Contudo, muitos mestres já tinham sido mortos durante a denominada “Revolução Cultural”, e muitos outros tinham perdido a confiança no partido comunista e não estavam dispostos a partilhar os seus conhecimentos. Com o objectivo de trazer o Wushu chinês para as competições olímpicas, a China despendeu um grande esforço para promover o Wushu. Com esta motivação o Templo de Shaolin recebeu de novo a atenção do governo. Novos edifícios foram construídos, assim como um grande hotel. O Templo de Shaolin tornou-se um ponto de grandes atenções turísticas! Mais ainda, muitas actividades de treino e programas foram criadas para o interesse dos artistas marciais do mundo.
Porém, com a finalidade de preservar as definhadas Artes Marciais Chinesas, foi organizado pelo governo uma equipa denominada “Equipa de Investigação das Artes Marciais”. A missão desta equipa é encontrar velhos mestres tradicionais sobreviventes e reter os seus conhecimentos sobre a forma de livros ou cassetes de vídeo. A situação foi muito diferente na Formosa (Taiwan). Quando Chiang Kai-Shek se refugiou na Formosa, trouxe consigo muitos mestres famosos, que posteriormente ensinaram as Artes Marciais Chinesas. Os métodos de treino mantiveram-se e todas as artes foram preservadas na forma tradicional. Todavia, dado os novos estilos de vida, não há muitos jovens com vontade, paciência e tempo para se dedicarem ao treino marcial. Por isso, o nível das artes marciais atingiu o ponto mais baixo de sempre da história das Artes Marciais Chinesas.
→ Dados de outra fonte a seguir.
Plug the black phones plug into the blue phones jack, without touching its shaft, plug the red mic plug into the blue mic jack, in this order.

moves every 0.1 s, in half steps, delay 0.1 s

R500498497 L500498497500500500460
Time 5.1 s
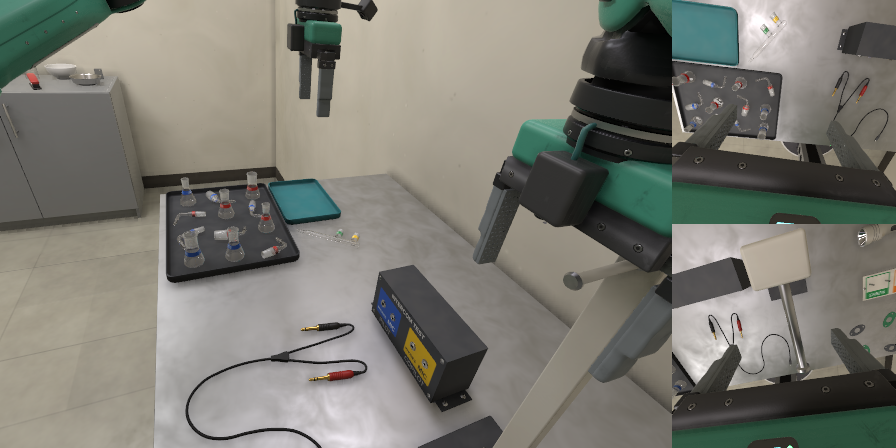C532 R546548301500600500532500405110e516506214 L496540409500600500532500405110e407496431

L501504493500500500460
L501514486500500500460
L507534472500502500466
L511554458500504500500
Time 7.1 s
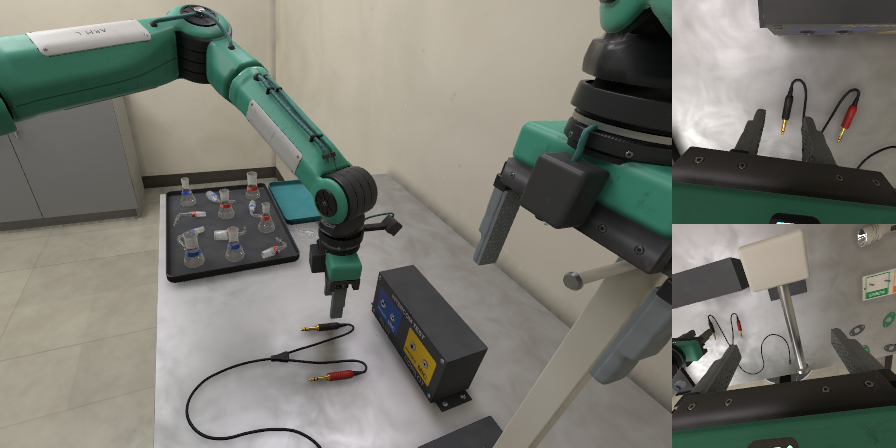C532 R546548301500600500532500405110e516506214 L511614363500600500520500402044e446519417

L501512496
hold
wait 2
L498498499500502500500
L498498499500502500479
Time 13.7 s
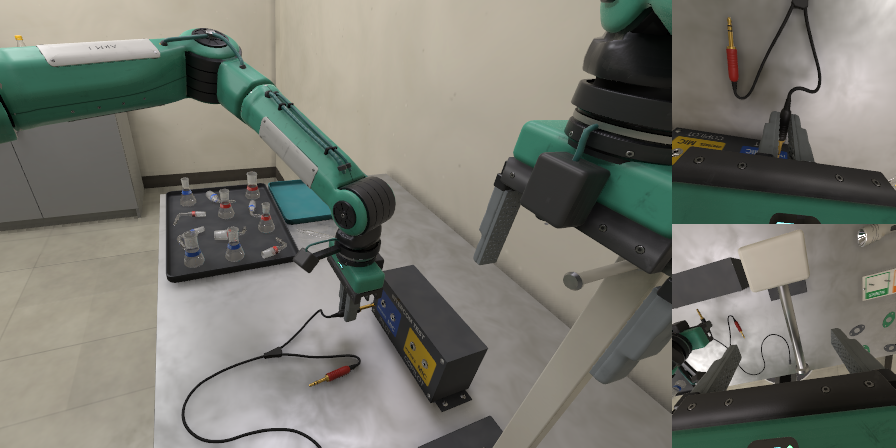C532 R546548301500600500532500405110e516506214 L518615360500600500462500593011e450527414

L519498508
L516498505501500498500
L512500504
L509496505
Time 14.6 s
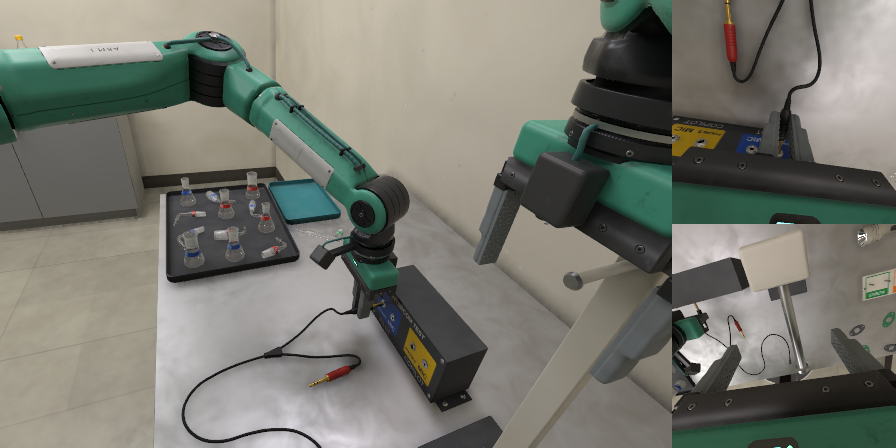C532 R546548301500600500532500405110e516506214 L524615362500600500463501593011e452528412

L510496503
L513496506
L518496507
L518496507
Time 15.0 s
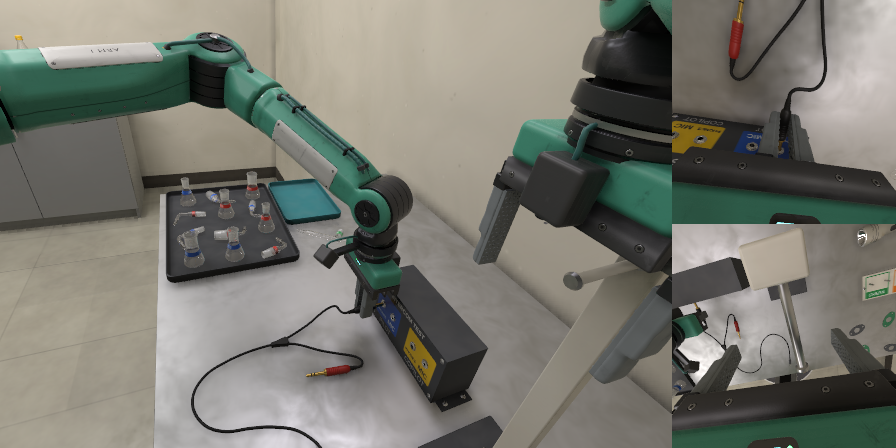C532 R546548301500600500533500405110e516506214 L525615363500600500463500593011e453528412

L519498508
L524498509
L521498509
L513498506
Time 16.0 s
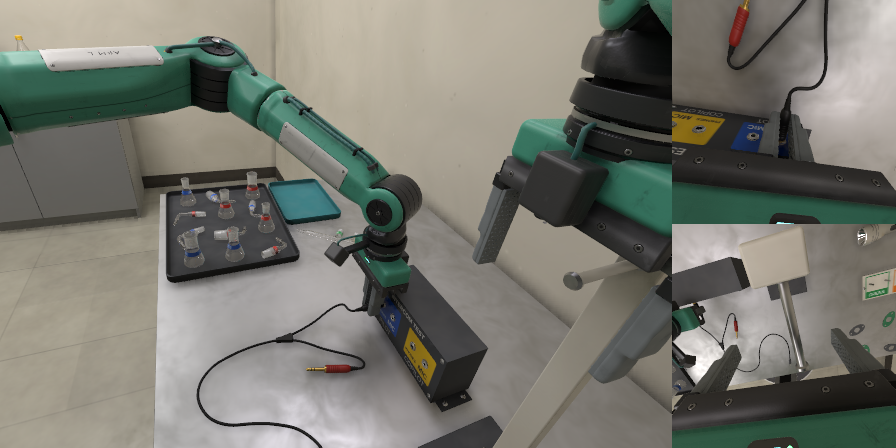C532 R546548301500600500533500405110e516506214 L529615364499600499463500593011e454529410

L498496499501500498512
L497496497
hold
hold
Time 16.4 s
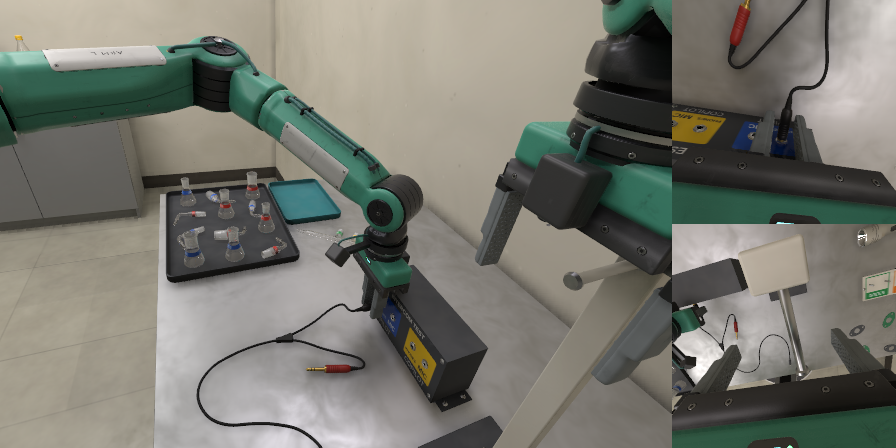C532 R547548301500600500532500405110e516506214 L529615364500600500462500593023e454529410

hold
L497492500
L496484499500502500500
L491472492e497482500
Muitos segredos das artes que levaram milhares de anos de acumulação de experiências humanas desapareceram rapidamente.
Para
preservar as artes, os segredos remanescentes começaram a ser divulgados ao
público, e até à sociedade Ocidental. Ainda bem que os livros e cassetes de
vídeo são frequentemente usados quer na China, quer na Formosa para preservar as
artes. Muito das Artes Marciais Chinesas foi preservada em Hong Kong, Indochina,
Malásia, As Filipinas, Indonésia, Japão e Coreia. Actualmente, é reconhecido
que, para se preservar as artes, todos os artistas marciais interessados pelas
Artes Marciais Chinesas se devem unir e partilhar os seus conhecimentos
abertamente. Se nós acalmarmos e olharmos para trás, para a história das Artes
Marciais Chinesas, poderemos ver que no princípio de 1900, as artes marciais
ainda mantinham o seu treino tradicional e o seu nível ainda permanecia elevado.
Desde essa altura até à Segunda Guerra Mundial, o nível das artes decaiu muito rapidamente. Da Segunda Guerra Mundial até hoje, o nível das artes não atingiu nem metade dos níveis tradicionais. Todos nós devemos compreender que o treino das artes marciais já não é útil para a guerra. As possibilidades de usar em defesa pessoal também foram reduzidas ao mínimo, comparado com os tempos antigos. São artes cujos conhecimentos requereram aos Chineses milhares de anos de acumulação. O que nos resta para aprender é o espírito das artes. Da aprendizagem destas artes, nós seremos capazes de disciplinar-nos a nós próprios e promover a nossa compreensão da vida para um nível espiritual mais elevado. Da aprendizagem destas artes, nós seremos capazes de manter uma condição física e mental mais saudável.